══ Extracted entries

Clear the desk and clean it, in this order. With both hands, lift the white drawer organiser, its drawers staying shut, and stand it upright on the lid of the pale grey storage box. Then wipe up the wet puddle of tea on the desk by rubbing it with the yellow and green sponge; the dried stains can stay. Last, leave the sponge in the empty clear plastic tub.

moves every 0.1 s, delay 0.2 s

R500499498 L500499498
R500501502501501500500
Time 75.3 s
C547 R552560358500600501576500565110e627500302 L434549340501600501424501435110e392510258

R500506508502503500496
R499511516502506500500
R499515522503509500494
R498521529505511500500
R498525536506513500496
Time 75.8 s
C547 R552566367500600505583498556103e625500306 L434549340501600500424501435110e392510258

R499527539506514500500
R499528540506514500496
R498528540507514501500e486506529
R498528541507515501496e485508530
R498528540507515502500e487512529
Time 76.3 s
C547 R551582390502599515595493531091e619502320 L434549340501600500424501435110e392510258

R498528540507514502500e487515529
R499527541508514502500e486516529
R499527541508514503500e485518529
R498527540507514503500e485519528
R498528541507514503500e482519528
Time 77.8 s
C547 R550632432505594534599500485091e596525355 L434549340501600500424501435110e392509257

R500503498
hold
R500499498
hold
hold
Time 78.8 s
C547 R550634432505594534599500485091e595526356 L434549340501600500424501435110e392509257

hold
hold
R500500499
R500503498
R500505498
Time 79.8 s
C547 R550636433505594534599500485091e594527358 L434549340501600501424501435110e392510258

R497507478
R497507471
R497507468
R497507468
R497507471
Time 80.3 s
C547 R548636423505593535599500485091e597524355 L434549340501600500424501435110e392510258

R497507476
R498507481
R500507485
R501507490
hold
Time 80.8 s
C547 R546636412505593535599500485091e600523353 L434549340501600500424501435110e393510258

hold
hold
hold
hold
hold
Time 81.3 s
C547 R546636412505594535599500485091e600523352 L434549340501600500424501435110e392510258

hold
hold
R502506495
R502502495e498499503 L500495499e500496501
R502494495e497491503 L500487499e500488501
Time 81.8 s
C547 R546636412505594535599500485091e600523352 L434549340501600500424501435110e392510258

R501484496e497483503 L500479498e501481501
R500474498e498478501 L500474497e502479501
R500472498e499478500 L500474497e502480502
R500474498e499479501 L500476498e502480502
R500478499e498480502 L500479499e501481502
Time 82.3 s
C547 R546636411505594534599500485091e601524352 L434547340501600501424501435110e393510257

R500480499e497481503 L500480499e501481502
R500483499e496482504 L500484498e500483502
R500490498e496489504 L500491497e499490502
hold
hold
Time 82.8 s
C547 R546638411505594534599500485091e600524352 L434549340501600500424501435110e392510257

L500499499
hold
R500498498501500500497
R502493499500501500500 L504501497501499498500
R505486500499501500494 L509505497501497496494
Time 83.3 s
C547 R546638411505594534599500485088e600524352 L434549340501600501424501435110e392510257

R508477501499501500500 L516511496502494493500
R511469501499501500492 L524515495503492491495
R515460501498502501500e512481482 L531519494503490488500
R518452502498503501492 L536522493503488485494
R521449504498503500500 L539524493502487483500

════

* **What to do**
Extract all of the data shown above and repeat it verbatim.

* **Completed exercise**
Clear the desk and clean it, in this order. With both hands, lift the white drawer organiser, its drawers staying shut, and stand it upright on the lid of the pale grey storage box. Then wipe up the wet puddle of tea on the desk by rubbing it with the yellow and green sponge; the dried stains can stay. Last, leave the sponge in the empty clear plastic tub.

moves every 0.1 s, delay 0.2 s

R500499498 L500499498
R500501502501501500500
Time 75.3 s
C547 R552560358500600501576500565110e627500302 L434549340501600501424501435110e392510258

R500506508502503500496
R499511516502506500500
R499515522503509500494
R498521529505511500500
R498525536506513500496
Time 75.8 s
C547 R552566367500600505583498556103e625500306 L434549340501600500424501435110e392510258

R499527539506514500500
R499528540506514500496
R498528540507514501500e486506529
R498528541507515501496e485508530
R498528540507515502500e487512529
Time 76.3 s
C547 R551582390502599515595493531091e619502320 L434549340501600500424501435110e392510258

R498528540507514502500e487515529
R499527541508514502500e486516529
R499527541508514503500e485518529
R498527540507514503500e485519528
R498528541507514503500e482519528
Time 77.8 s
C547 R550632432505594534599500485091e596525355 L434549340501600500424501435110e392509257

R500503498
hold
R500499498
hold
hold
Time 78.8 s
C547 R550634432505594534599500485091e595526356 L434549340501600500424501435110e392509257

hold
hold
R500500499
R500503498
R500505498
Time 79.8 s
C547 R550636433505594534599500485091e594527358 L434549340501600501424501435110e392510258

R497507478
R497507471
R497507468
R497507468
R497507471
Time 80.3 s
C547 R548636423505593535599500485091e597524355 L434549340501600500424501435110e392510258

R497507476
R498507481
R500507485
R501507490
hold
Time 80.8 s
C547 R546636412505593535599500485091e600523353 L434549340501600500424501435110e393510258

hold
hold
hold
hold
hold
Time 81.3 s
C547 R546636412505594535599500485091e600523352 L434549340501600500424501435110e392510258

hold
hold
R502506495
R502502495e498499503 L500495499e500496501
R502494495e497491503 L500487499e500488501
Time 81.8 s
C547 R546636412505594535599500485091e600523352 L434549340501600500424501435110e392510258

R501484496e497483503 L500479498e501481501
R500474498e498478501 L500474497e502479501
R500472498e499478500 L500474497e502480502
R500474498e499479501 L500476498e502480502
R500478499e498480502 L500479499e501481502
Time 82.3 s
C547 R546636411505594534599500485091e601524352 L434547340501600501424501435110e393510257

R500480499e497481503 L500480499e501481502
R500483499e496482504 L500484498e500483502
R500490498e496489504 L500491497e499490502
hold
hold
Time 82.8 s
C547 R546638411505594534599500485091e600524352 L434549340501600500424501435110e392510257

L500499499
hold
R500498498501500500497
R502493499500501500500 L504501497501499498500
R505486500499501500494 L509505497501497496494
Time 83.3 s
C547 R546638411505594534599500485088e600524352 L434549340501600501424501435110e392510257

R508477501499501500500 L516511496502494493500
R511469501499501500492 L524515495503492491495
R515460501498502501500e512481482 L531519494503490488500
R518452502498503501492 L536522493503488485494
R521449504498503500500 L539524493502487483500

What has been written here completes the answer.